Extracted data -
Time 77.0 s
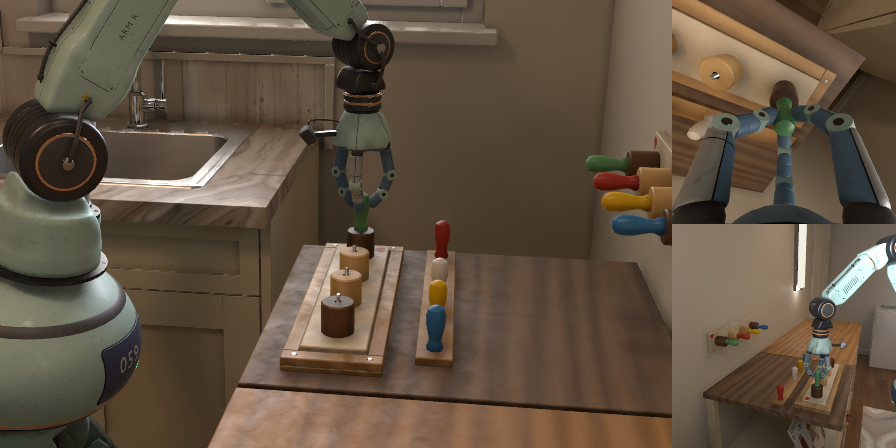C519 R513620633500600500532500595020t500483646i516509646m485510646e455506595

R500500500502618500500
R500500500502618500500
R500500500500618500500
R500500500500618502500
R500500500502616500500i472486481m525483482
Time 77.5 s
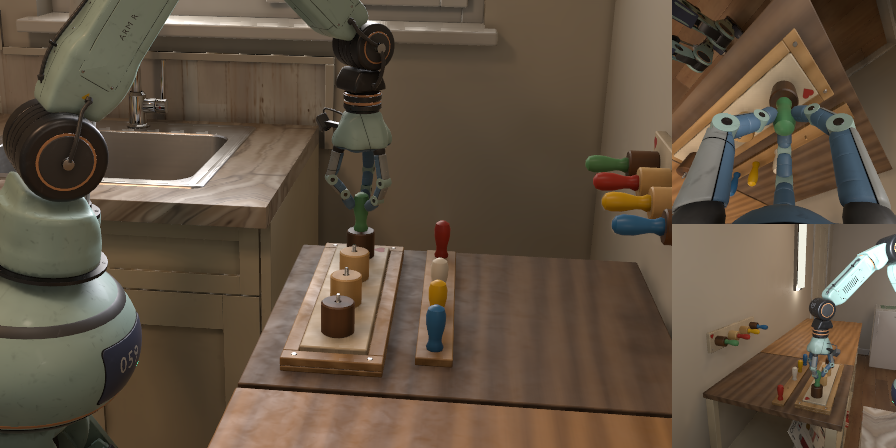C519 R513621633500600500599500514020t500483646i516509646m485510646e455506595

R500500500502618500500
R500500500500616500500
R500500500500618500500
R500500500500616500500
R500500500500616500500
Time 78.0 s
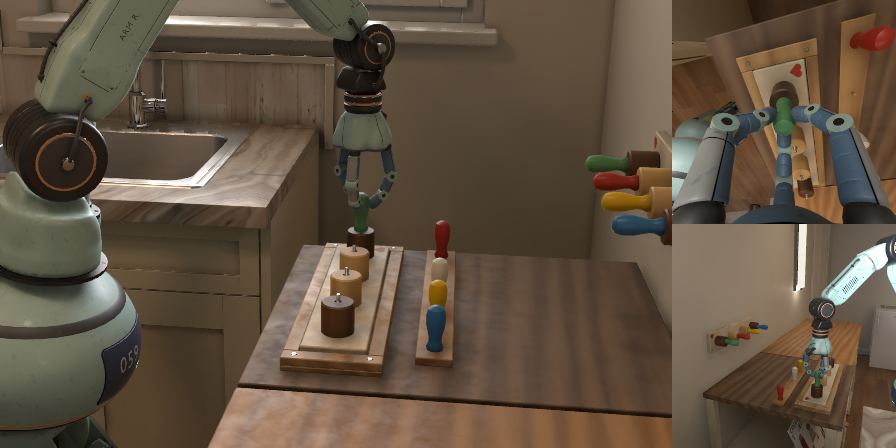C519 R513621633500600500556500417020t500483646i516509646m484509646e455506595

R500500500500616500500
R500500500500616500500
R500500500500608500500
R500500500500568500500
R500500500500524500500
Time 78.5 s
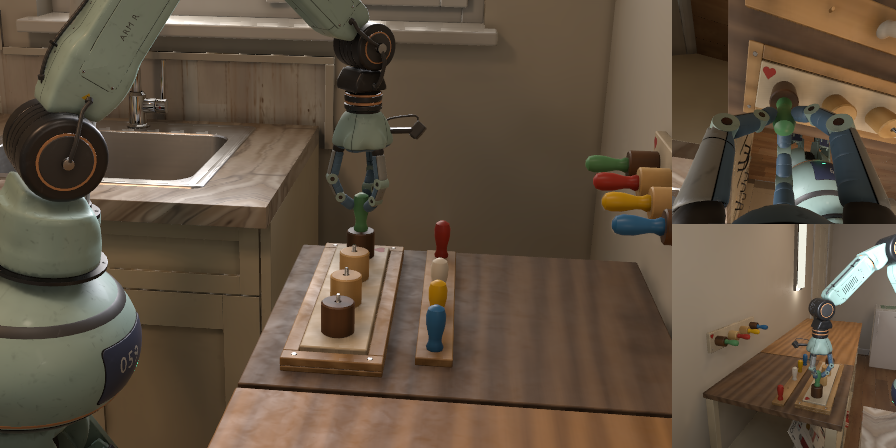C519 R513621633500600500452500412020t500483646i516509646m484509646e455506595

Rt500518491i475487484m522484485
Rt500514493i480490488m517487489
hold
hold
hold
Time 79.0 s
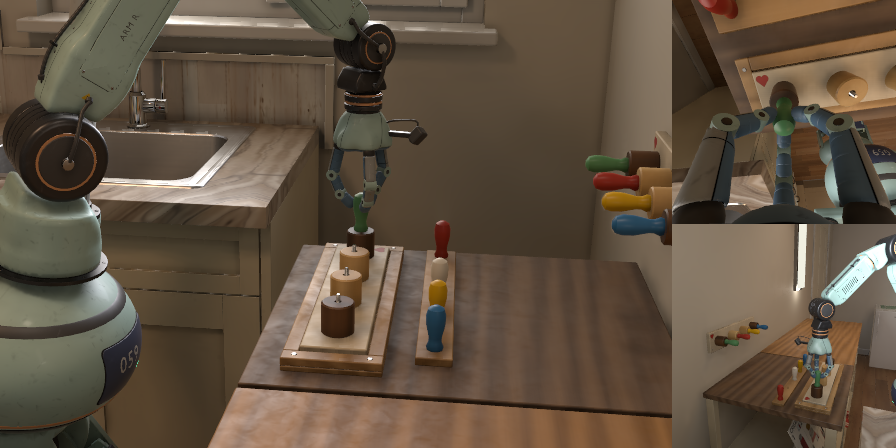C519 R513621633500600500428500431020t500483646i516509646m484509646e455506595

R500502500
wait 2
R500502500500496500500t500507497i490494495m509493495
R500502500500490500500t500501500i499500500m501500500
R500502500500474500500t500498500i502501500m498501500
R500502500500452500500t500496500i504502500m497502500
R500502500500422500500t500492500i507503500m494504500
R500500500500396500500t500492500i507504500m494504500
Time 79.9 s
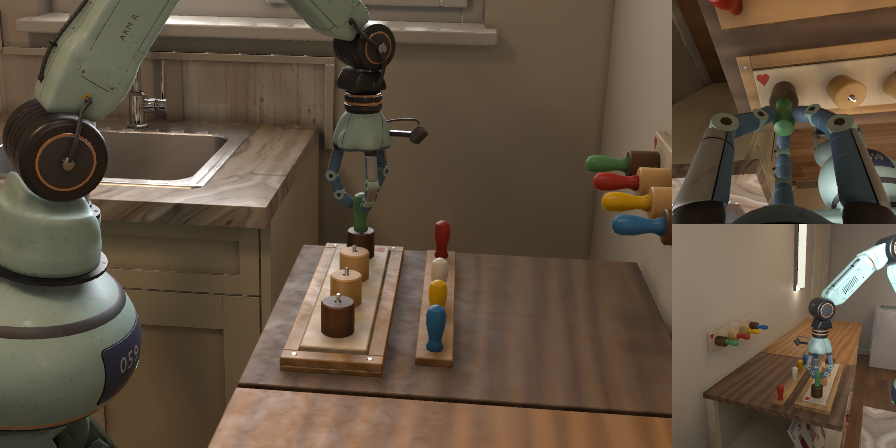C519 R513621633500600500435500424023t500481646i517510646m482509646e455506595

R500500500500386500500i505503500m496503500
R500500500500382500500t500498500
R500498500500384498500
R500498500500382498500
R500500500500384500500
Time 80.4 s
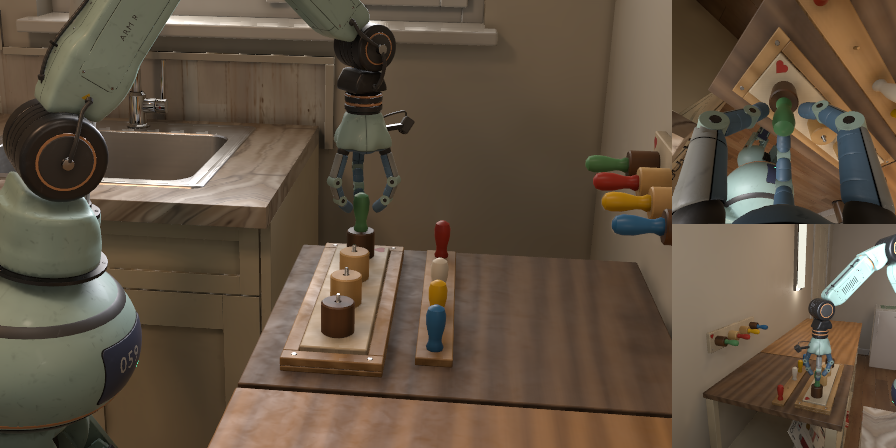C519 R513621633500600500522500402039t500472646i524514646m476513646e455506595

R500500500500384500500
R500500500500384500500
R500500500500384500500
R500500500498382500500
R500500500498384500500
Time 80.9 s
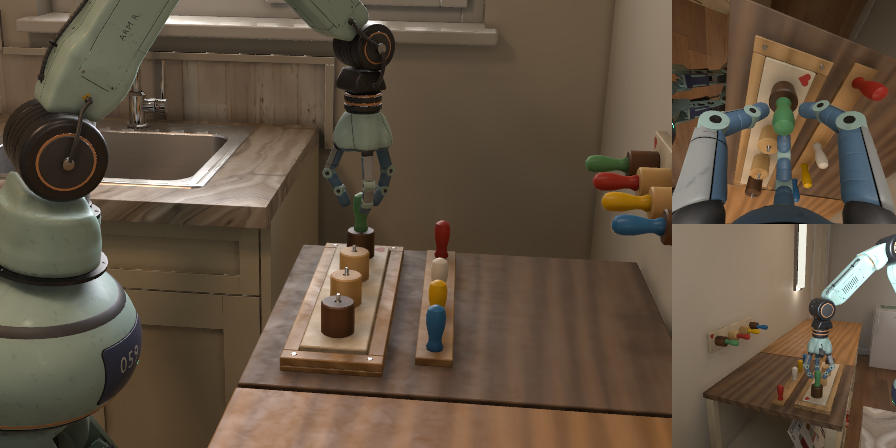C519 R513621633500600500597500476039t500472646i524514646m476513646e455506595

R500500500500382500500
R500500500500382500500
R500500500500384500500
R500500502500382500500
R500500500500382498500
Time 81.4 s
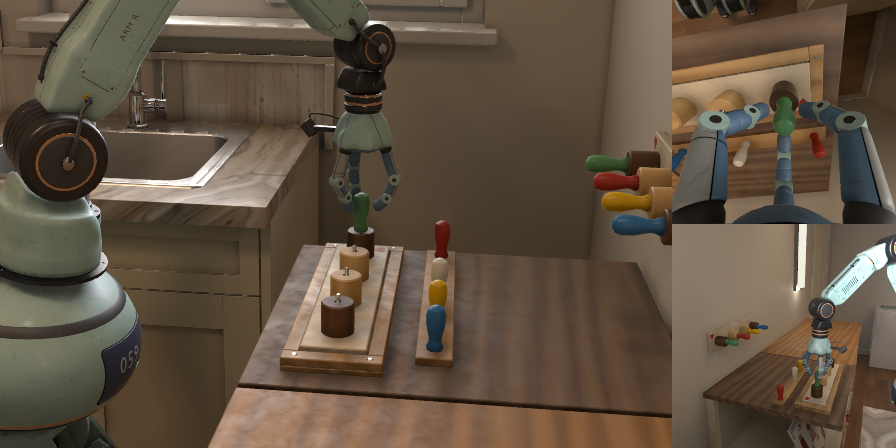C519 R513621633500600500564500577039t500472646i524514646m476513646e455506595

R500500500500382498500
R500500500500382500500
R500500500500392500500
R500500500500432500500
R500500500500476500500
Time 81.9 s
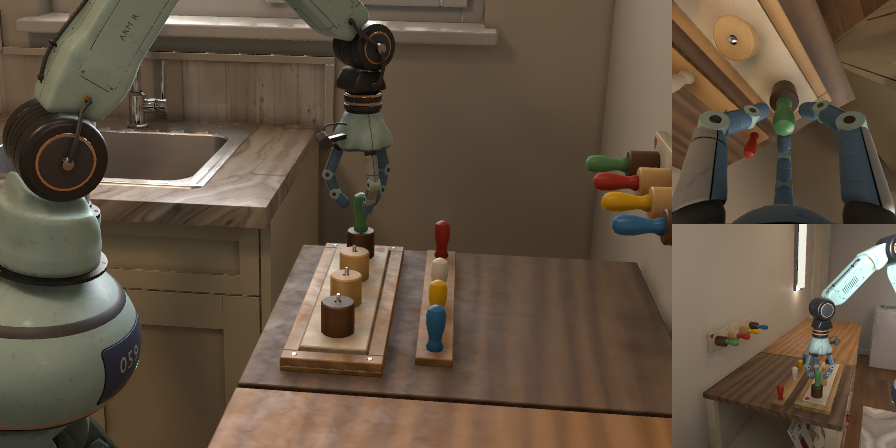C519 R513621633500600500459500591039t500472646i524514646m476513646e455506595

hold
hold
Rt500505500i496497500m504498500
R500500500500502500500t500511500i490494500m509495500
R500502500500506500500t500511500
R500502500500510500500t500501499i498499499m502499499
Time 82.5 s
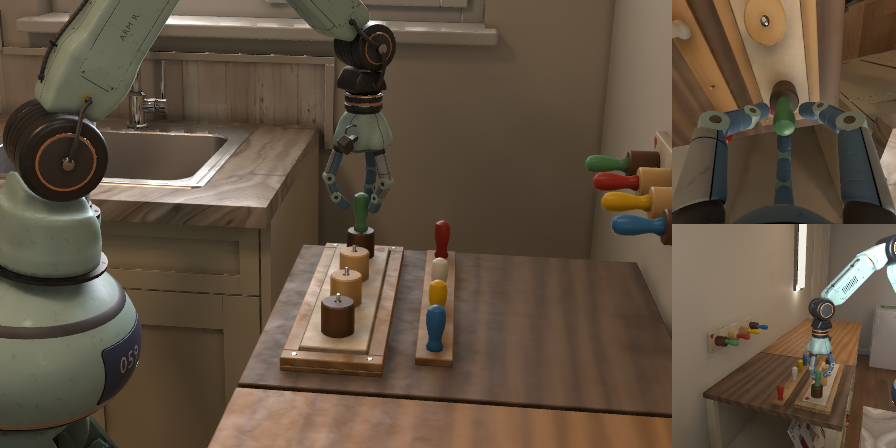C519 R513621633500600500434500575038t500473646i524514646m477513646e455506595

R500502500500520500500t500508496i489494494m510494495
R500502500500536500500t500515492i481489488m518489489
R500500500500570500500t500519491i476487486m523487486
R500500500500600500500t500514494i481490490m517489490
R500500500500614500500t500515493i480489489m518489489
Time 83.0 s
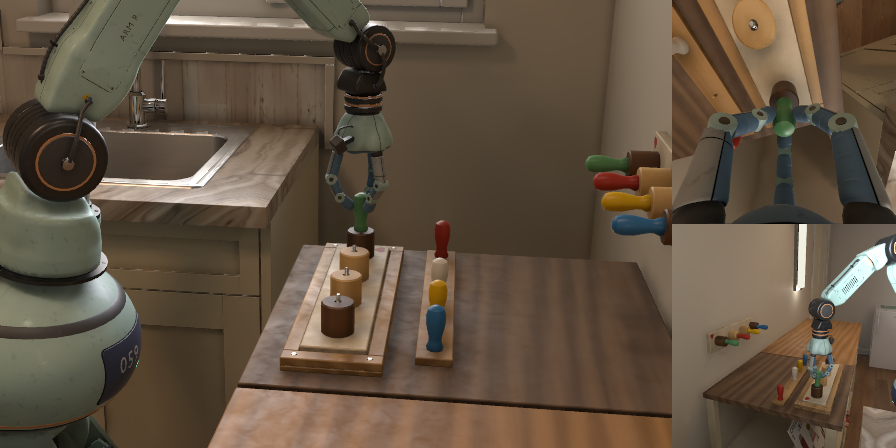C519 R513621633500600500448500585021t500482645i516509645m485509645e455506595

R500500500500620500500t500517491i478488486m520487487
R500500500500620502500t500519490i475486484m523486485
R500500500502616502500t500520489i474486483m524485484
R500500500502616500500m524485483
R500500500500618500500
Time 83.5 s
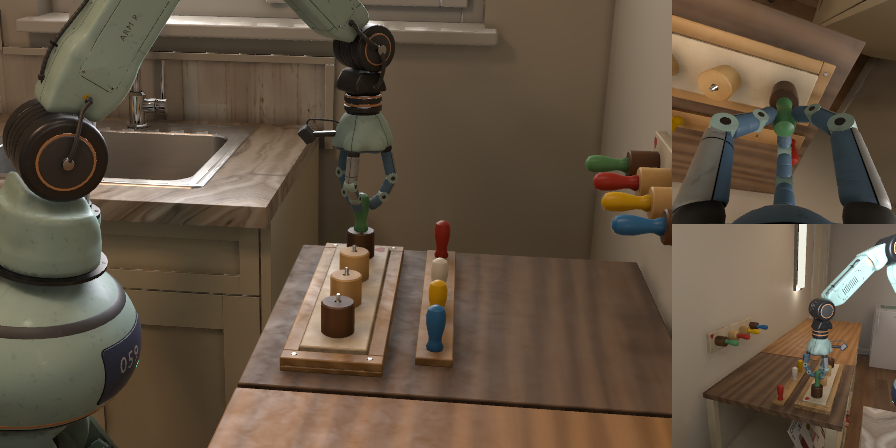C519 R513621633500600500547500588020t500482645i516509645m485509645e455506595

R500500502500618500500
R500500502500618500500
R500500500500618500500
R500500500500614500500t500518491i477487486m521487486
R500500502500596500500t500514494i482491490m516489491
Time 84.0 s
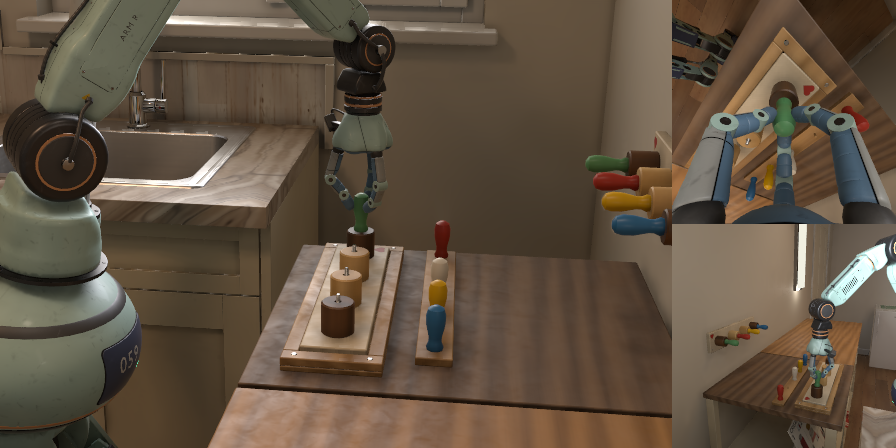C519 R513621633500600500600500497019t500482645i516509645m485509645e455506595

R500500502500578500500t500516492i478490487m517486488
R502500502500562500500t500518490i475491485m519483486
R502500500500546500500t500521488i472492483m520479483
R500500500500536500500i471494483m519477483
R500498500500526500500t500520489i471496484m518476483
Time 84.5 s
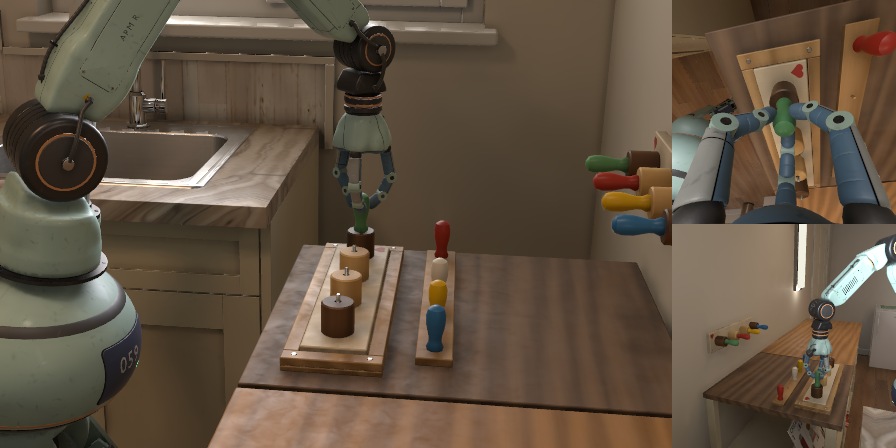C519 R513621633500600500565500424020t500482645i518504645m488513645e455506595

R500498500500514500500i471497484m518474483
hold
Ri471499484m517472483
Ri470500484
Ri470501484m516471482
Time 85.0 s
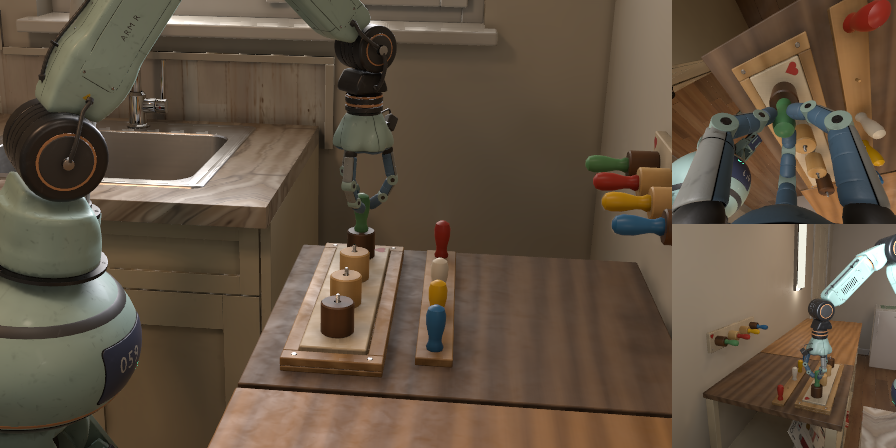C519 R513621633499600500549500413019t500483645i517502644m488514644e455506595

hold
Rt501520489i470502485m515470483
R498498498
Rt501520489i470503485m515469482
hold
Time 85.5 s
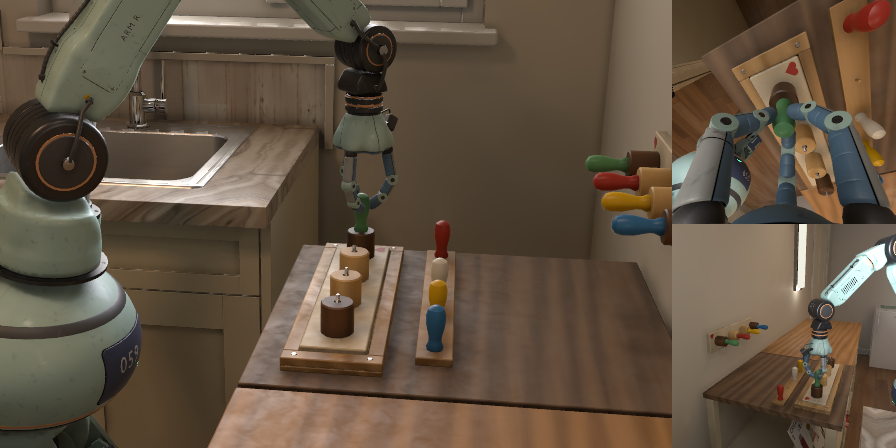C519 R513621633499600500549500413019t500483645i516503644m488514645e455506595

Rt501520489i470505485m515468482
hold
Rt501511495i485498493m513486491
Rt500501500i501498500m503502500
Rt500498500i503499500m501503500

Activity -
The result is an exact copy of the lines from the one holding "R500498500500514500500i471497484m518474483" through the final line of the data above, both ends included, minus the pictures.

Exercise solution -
R500498500500514500500i471497484m518474483
hold
Ri471499484m517472483
Ri470500484
Ri470501484m516471482
Time 85.0 s
C519 R513621633499600500549500413019t500483645i517502644m488514644e455506595

hold
Rt501520489i470502485m515470483
R498498498
Rt501520489i470503485m515469482
hold
Time 85.5 s
C519 R513621633499600500549500413019t500483645i516503644m488514645e455506595

Rt501520489i470505485m515468482
hold
Rt501511495i485498493m513486491
Rt500501500i501498500m503502500
Rt500498500i503499500m501503500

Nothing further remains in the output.